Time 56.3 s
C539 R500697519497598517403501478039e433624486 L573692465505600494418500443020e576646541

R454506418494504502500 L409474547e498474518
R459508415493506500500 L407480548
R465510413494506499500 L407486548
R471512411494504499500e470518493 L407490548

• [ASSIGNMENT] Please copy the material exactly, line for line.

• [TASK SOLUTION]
Time 56.3 s
C539 R500697519497598517403501478039e433624486 L573692465505600494418500443020e576646541

R454506418494504502500 L409474547e498474518
R459508415493506500500 L407480548
R465510413494506499500 L407486548
R471512411494504499500e470518493 L407490548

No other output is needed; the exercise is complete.